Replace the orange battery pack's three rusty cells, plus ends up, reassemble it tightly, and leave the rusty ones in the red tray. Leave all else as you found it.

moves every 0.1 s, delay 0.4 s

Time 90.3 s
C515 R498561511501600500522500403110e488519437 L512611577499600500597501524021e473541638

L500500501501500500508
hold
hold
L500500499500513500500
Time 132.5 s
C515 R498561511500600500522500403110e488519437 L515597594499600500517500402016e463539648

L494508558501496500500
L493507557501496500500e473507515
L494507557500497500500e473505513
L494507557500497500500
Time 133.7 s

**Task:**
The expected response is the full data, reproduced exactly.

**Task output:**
Replace the orange battery pack's three rusty cells, plus ends up, reassemble it tightly, and leave the rusty ones in the red tray. Leave all else as you found it.

moves every 0.1 s, delay 0.4 s

Time 90.3 s
C515 R498561511501600500522500403110e488519437 L512611577499600500597501524021e473541638

L500500501501500500508
hold
hold
L500500499500513500500
Time 132.5 s
C515 R498561511500600500522500403110e488519437 L515597594499600500517500402016e463539648

L494508558501496500500
L493507557501496500500e473507515
L494507557500497500500e473505513
L494507557500497500500
Time 133.7 s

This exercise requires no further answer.